Innehåll (Contents) 2002:2

Uppsatser (Articles)

Bilden av Ådalshändelserna 1931 – 70 år av kamp om historien

Roger Johansson

Fulltext (pdf)

Summary

The Images of the Events in Ådalen 1931

During a demonstration 1931, four men and one young woman were shot to death and five others injured by military troops ordered to Lunde harbour in Ådalen. Inspired by a number of other researchers (Koselleck, Samuel, Somers, Stråth, Södring, Jensen and Burke, to name a few), my investigation has analysed how the story of the dramatic events in Ådalen has been told and changed from the days following the shots until the 1990’s. It is about how Ådalen became a concept, which in its turn has become part of larger stories with strong symbolism. My investigation is connected to others that have looked carefully at the Welfare State and the Swedish Model. However, it attains its unique profile partly through its focus on Ådalen, but more specifically through the breadth of types of material and levels of material which make up the basis for analysis.

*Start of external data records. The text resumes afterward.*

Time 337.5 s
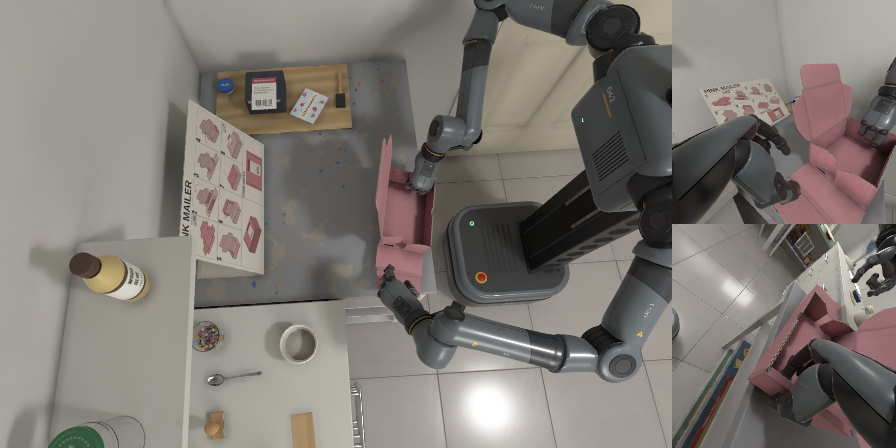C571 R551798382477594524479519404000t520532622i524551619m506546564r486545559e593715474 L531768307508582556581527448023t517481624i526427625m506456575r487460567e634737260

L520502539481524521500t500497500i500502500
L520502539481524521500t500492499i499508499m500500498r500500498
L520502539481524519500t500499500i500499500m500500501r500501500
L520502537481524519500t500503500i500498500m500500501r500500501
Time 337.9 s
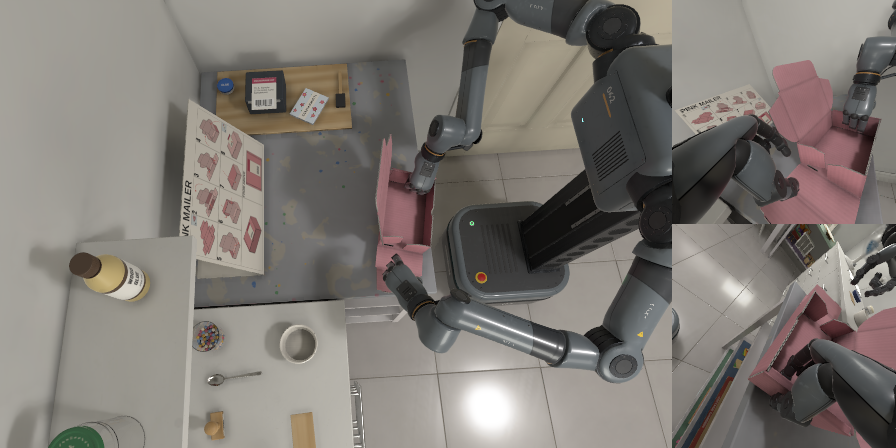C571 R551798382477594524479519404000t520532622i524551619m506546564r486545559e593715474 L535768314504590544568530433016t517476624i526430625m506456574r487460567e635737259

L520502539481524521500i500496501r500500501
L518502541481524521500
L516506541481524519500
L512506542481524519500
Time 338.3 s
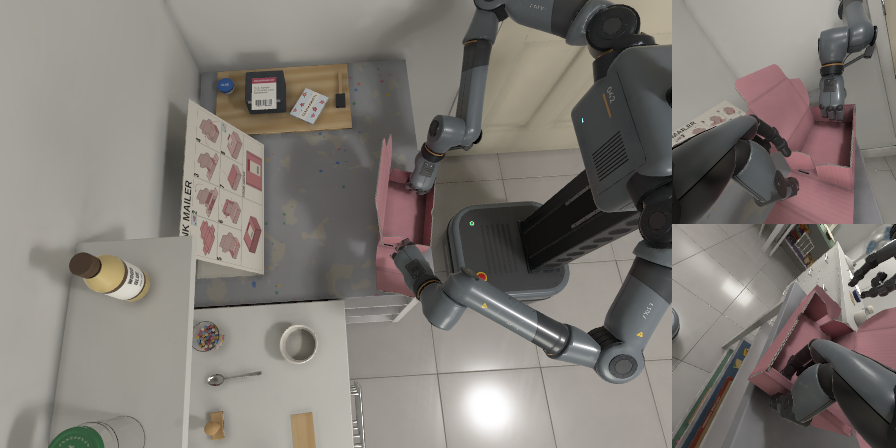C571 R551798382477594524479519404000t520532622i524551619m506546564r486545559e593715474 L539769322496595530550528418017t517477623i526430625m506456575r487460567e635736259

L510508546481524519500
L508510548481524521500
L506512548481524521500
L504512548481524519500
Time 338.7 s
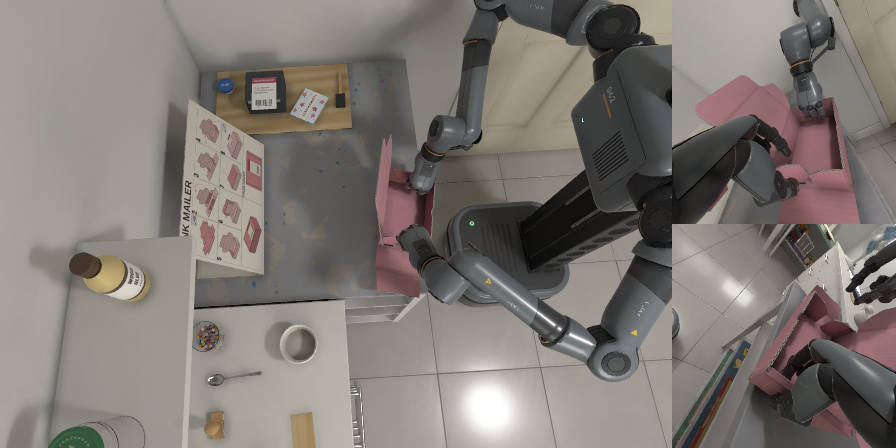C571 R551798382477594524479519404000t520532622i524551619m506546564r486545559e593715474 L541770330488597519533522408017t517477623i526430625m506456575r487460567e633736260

During the period 1940 until the late 1960s, the attitude taken by Per Albin’s social democrats was given hegemony by its interpretation of Ådalen and the Welfare State: this is shown by the fact that Ådalen became less prominent in text books and less studied by historians, it was less discussed and the controversy altogether less heated. In this way, the image of Ådalen can also be read in silence.

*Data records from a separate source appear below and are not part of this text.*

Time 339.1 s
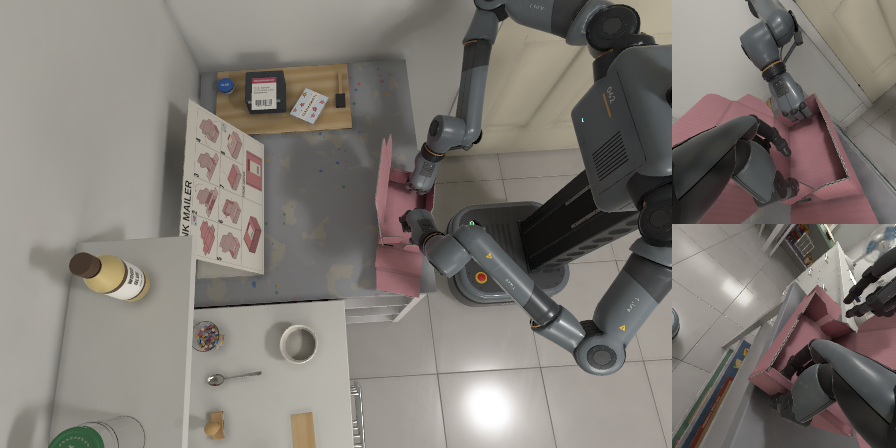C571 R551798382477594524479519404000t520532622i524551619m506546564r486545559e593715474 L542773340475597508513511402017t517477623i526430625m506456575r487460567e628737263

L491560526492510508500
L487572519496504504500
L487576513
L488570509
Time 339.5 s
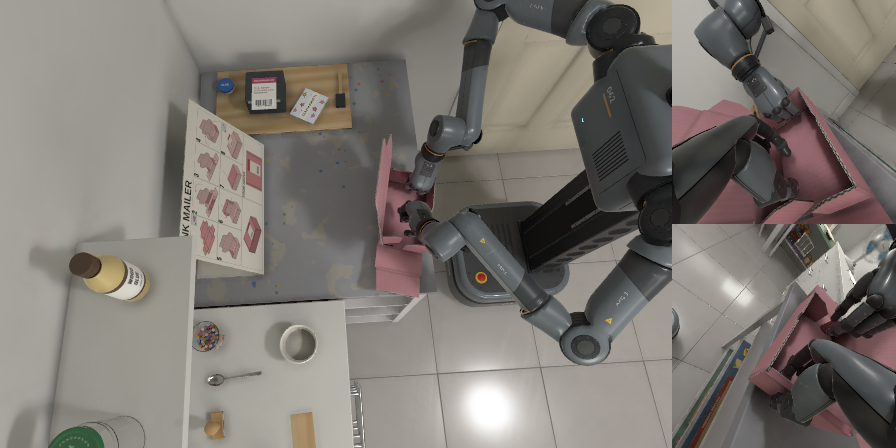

A number of historians have pointed out that we write history from the perspective of our own time and understand and interpret it from the point of view of our epoch’s social and cultural questioning. History is written in definite contexts, where we read ourselves into larger stories. In my analysis, this becomes clear in respect to the challenges of the late 1960’s. Very roughly, things stood thus: 1968 sees a change in the writing of history in the literature of, for example, Birger Norman, and in this literature’s positive reception by critics, in schoolbooks for the compulsory school in 1970, in 1976 in union historical texts, and finally in the 1980’s in university texts and in the social democratic rhetoric used in the 1982 election campaign. For the first time since the start of the 1930’s Ådalen was used by the social democratic campaign in agitation against the bourgeois parties and the Employers’ Federation, and some weeks later, 25 000 people heard how the theme was taken up again at the inauguration of Lenny Clarhäll’s monument in Lunde, Ådalen. Not least in the union historical texts, in the mid 1970s Ådalen clearly became a pedagogical example of the need for solidarity within the workers’ movement. There are differences as well as similarities in comparing school texts and union historical texts. The latter were an expression of the movement’s own writing of history. It seems as though it was a general tendency towards the politics of the left which brought Ådalen into school texts for the compulsory school in 1970, while the unions’ history writers reflect another discussion which came to prominence in the commemorative writings that appeared after the change of government in 1976.

Ådalen has truly worked as a metaphor and an image in the sense discussed in modern research: the events quickly became a highly charged story on which various groups struggled to imprint their interpretations. The name Ådalen has for decades been used time and time again as an image or as a marker in various interpretations of the growth of modern Sweden.